俺は、息を荒げながらも、そんなふうに、答えてて……。
その俺の頭を、姉ちゃんがムニムニ、撫でくり回していて……。
「……悟くんはさぁ、分かってる? 私が悟くんを、こんなに好きになったのは、悟くんのせいなんだからね?」
「……ど、どういう、こと……?」
「だってさ? 私、悟くんのおむつ変えるのを手伝ったこともあるんだよ?」
「Oh……」
「お風呂だって、よく一緒に入ったしさぁ」
「は、はい、そうですね……」
あーっ、もうッ!
何でそんな記憶をほじくり返すかなッ、姉ちゃんはッ!
さすがに、おむつを変えられた記憶はないけどさッ!
一緒に風呂に入ってた記憶は、バッチリあるんだよッ!!
「それで、思い出したの。お風呂に入るのも、一緒に寝るのも、止めたのってだから、悟くんが小学3年生……つまり、私が小学6年生の頃、だよね?」
「う、うん……多分……」
「つまりは、そういうことなわけ!」
「……はい?」
「悟くん、その頃から私のこと“女の子”なんだって認識し始めたんじゃない?」
「ッッッ!!??」
当たってるよ……ッ!
いや、だから“姉ちゃん(+女の子)”みたいになったっていうかさ……ッ!
姉ちゃんは姉ちゃんなんだけど、それがちゃんと女の子なんだって気付いたっていうかさ……ッ!

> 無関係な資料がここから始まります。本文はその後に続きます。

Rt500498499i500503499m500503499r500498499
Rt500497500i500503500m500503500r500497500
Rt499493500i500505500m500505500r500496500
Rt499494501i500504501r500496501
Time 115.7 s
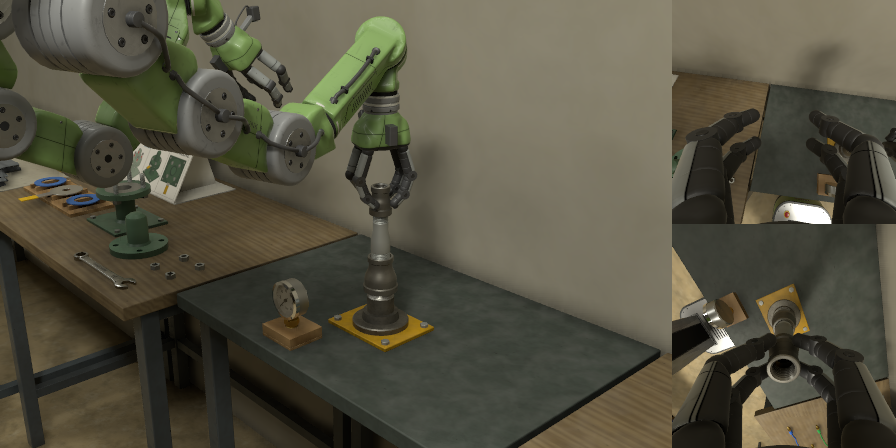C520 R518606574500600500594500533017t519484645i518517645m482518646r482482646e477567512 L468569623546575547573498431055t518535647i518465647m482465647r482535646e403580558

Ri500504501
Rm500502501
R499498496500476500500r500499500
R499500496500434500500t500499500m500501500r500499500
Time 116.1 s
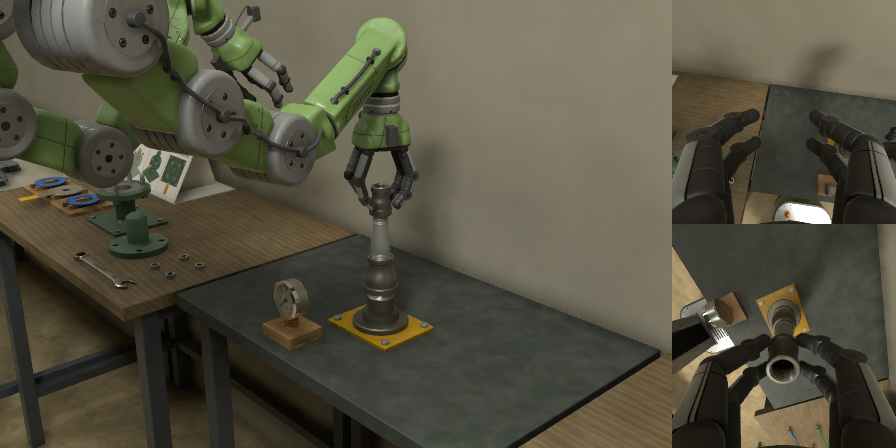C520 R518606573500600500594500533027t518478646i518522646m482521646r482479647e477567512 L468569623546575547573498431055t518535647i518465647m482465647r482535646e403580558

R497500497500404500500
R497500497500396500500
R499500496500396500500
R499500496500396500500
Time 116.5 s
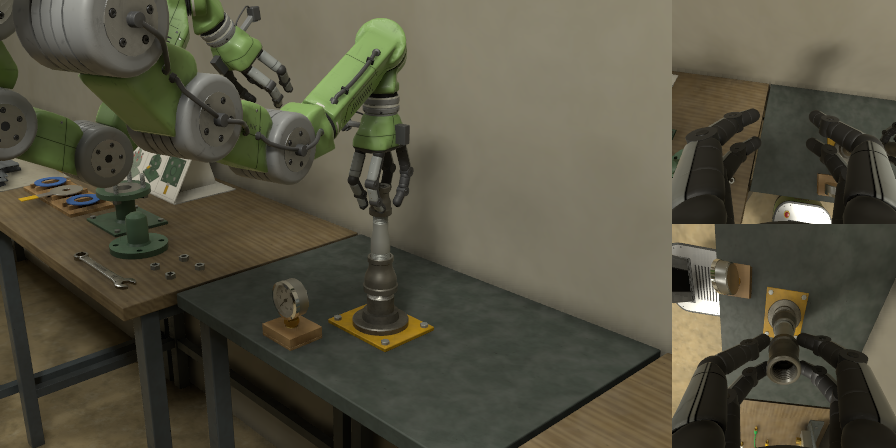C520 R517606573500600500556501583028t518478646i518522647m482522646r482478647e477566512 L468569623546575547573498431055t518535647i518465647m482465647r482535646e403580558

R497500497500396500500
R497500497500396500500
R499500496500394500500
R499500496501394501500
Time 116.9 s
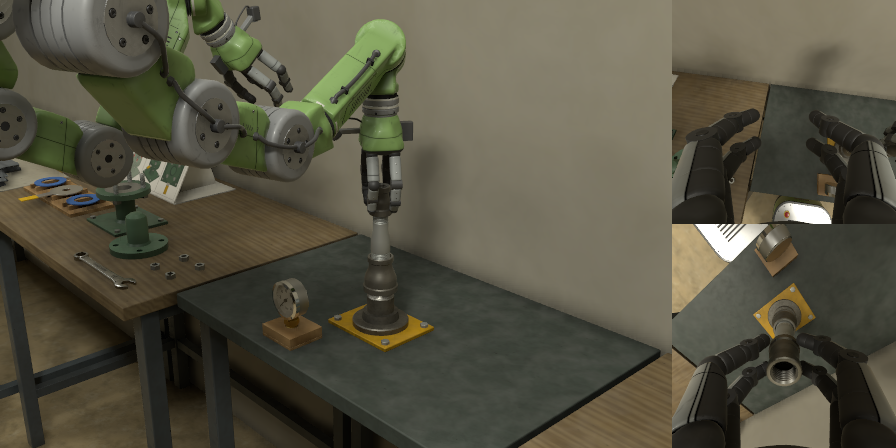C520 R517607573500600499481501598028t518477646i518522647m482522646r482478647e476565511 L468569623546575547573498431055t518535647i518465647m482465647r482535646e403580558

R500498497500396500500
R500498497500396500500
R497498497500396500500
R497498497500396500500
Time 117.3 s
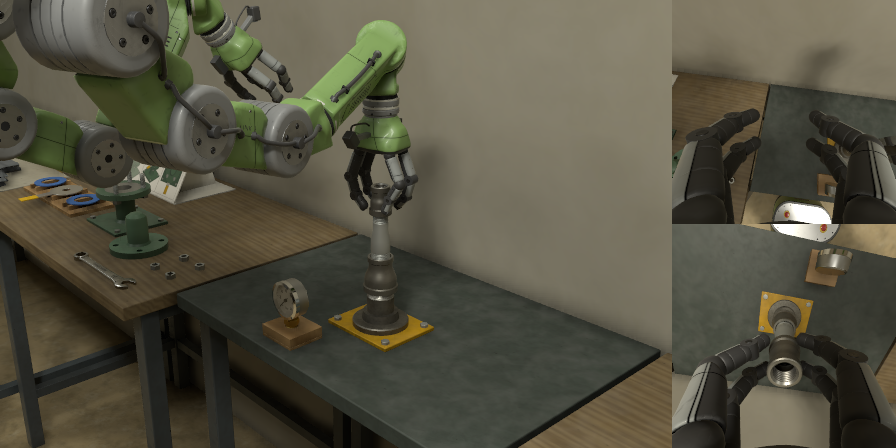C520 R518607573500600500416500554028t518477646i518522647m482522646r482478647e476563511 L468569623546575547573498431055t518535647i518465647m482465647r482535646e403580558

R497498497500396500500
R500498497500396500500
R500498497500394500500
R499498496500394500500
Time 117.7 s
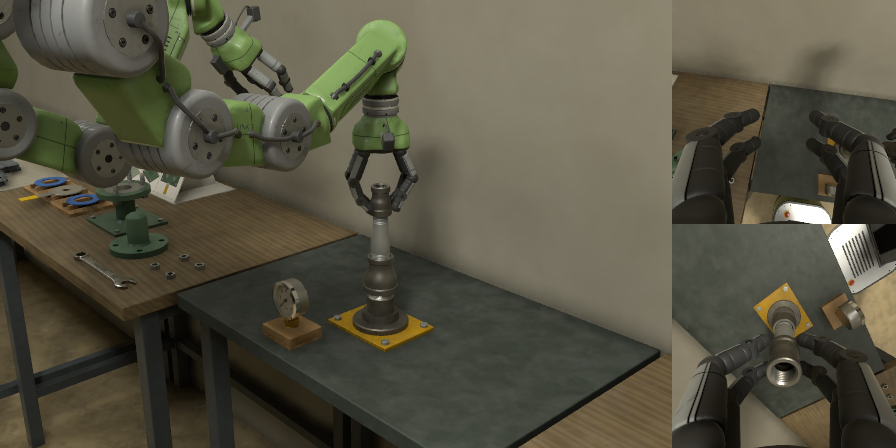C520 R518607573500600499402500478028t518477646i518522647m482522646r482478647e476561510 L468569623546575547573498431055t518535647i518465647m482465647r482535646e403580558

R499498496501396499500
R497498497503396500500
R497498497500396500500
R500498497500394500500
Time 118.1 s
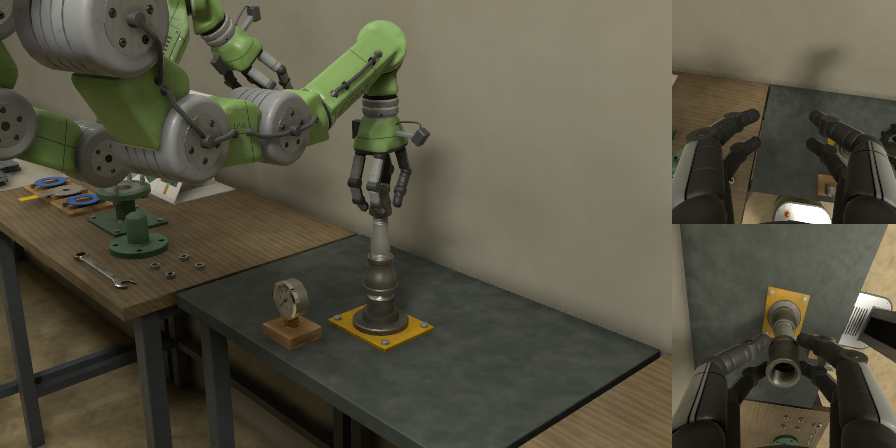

もちろん、女の子ってことくらい、最初っから理解してたよ?
でも、ホントにそうなんだって理解したっていうか、さぁッ?
「その時にね、私の中でもカチッと嵌ったの。あ、そうか。私、悟くんのこと、男の子として好きなんだって」
「ッ……そ、それは、その……ッ」
「でも……そこから8年かぁ、いざ告白するまで。我ながら、よく待ったなぁ」
姉ちゃんは、指折り数えて、そう言って……。
何か、それが非常に申し訳ないっていうかな、気持ちになってきて……。
「ごめん、何か、その……」
「ふふふ、謝ることないのに。だいたい、私が自分で、“お姉ちゃんポジション”から取りに行ったのもあるしね~」
「ッ……そ、そうですか……」
「うん。一番身近な“異性”になっておこうってね?」
「な、なるほど……?」
戦略的……なのか?
むしろ、それに関しては裏目に出てないかな?
“お姉ちゃんフィルター”を外せてないわけだし、俺。
「何にしても。こうして改めて、悟くんに“好きだ”って気持ちを伝えられて。そうして、8年ぶりに一緒に寝れるようになって。私は嬉しいって訳だよ、分かる?」
「ま、まあ、それは……はい」
「悟くんも、また一緒に寝れて嬉しいって思えてる?」
「そッ、それは、もちろん……ッ!」
「ふふふふふ♪」
いや、嘘じゃないから、ホントに。
ホントに嫌だったら、嫌って言うし。
ただ、何かいろいろ困るってだけで……ッ。
「じゃあさ、悟くん。明日は、8年ぶりに一緒にお風呂に入ろっか!」
「いやいやいやッ! それは無理でしょッ!?」
「え~ッ、どうして~ッ?」
「どッ、どどどッ、どうしてって、そんなッ……!」
そんなんッ、俺がいろいろ耐えられへんくなるからに決まってるやろッ!
今でさえッ、今でさえッ、俺の股間のエレファントがパオーンしとんのにッ!
一種にオフロに入った日にはッ!
そりゃあ潜望鏡もビックリですよッ!?
「……じゃあ、悟くん、約束しよ?」
「や、約束?」
「明日のお風呂は諦めるから、約束」
「だ、だからどんな?」
「えへ……♪」
「ッ……!」
姉ちゃんが、はにかんだ、笑みを……ッ。
それだけでッ、胸がドキンって、鳴って……ッ。
「……悟くんが、ね?」
「ッ、う、うん……ッ」
「悟くんが、私のこと……ちゃんと抱いて、くれたら……」
「ッッッ……!」
「そうしたら……その後で、一緒にお風呂に入ろうよ。ね?」
そう言って姉ちゃんが、小指を俺の顔の、前に……ッ。
その小指の向こうに見える姉ちゃんは、すごくッ……すごく……ッ。
「ね、悟くん……? 約束……」
「ッ……う……うん……」
俺は、小さく、頷いて……。
姉ちゃんの小指に、自分の小指を……絡めて……ッ。
「ふふふ、ゆ~びき~りげ~んまん、嘘ついたら針千本の~ます。ゆ~び切った!」
「…………」
嬉しそうに笑った姉ちゃんが、歌いながら、指切りを、してきて……。
その歌声に、俺の頭はまた何か、ジーンって、痺れてて……。
姉ちゃんの指が離れた後も、何か……まだそこに、姉ちゃんの指が触れてるみたいな、気もしてて……。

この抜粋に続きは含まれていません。